I wonder how many people will hear anything beyond this line in the reading from Ephesians on Sunday morning? There were certainly christians who refused marriage, and those who promoted it in the time during which this epistle was written. There is no question which side the author of the epistle came down on. There is also precedent for what he is doing. Hosea had modeled the relationship between God and God’s people on his own marriage to a prostitute — the people were unfaithful, God was faithful. Isaiah has some beautiful passages about God adorning Zion as a bride God will marry and never again put away.
At best, we are always stumbling for metaphors to describe the divine, and our relationship to it. In the epistle’s day, marriage was a social obligation (refused, especially by women, at great peril). But in the contract, the husband was obliged to nourish, clothe and shelter his wife. What is a little bit surprising is the tenderness with which the author describes our relationship with God. Just as a man nourishes his own flesh and “warms” it (that is what the verb means, not as the NRSV has “cares for it”). Metaphorically, it can mean cherish, soften, and even inflame, as with passion. It seems God may well become passionate for us.

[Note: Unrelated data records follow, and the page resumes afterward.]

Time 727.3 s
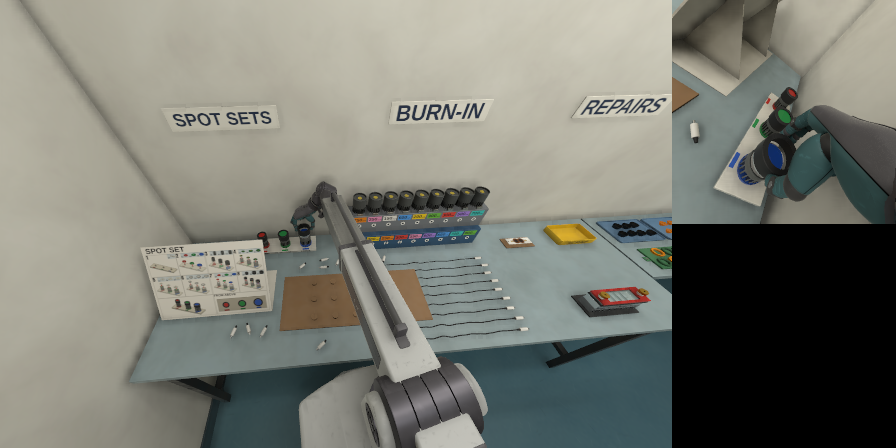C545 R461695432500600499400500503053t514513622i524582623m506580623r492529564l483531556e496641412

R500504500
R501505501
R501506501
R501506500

Ephesians sets out a hierarchical relationship between God and the community. John’s Gospel sets out a relationship of near-equality, with the divine and human natures interpenetrating to the point of confusion (the Father is in me, and I in you and the Father in you and the Spirit in everything and so on). Perhaps we need both aspects of that relationship with God. The author of the Letter to the Ephesians used a handy metaphor, without thereby fixing forever the nature of the marriage relationship. Our task is to find similar metaphors for God’s intimacy with us, care for us and relationship to us.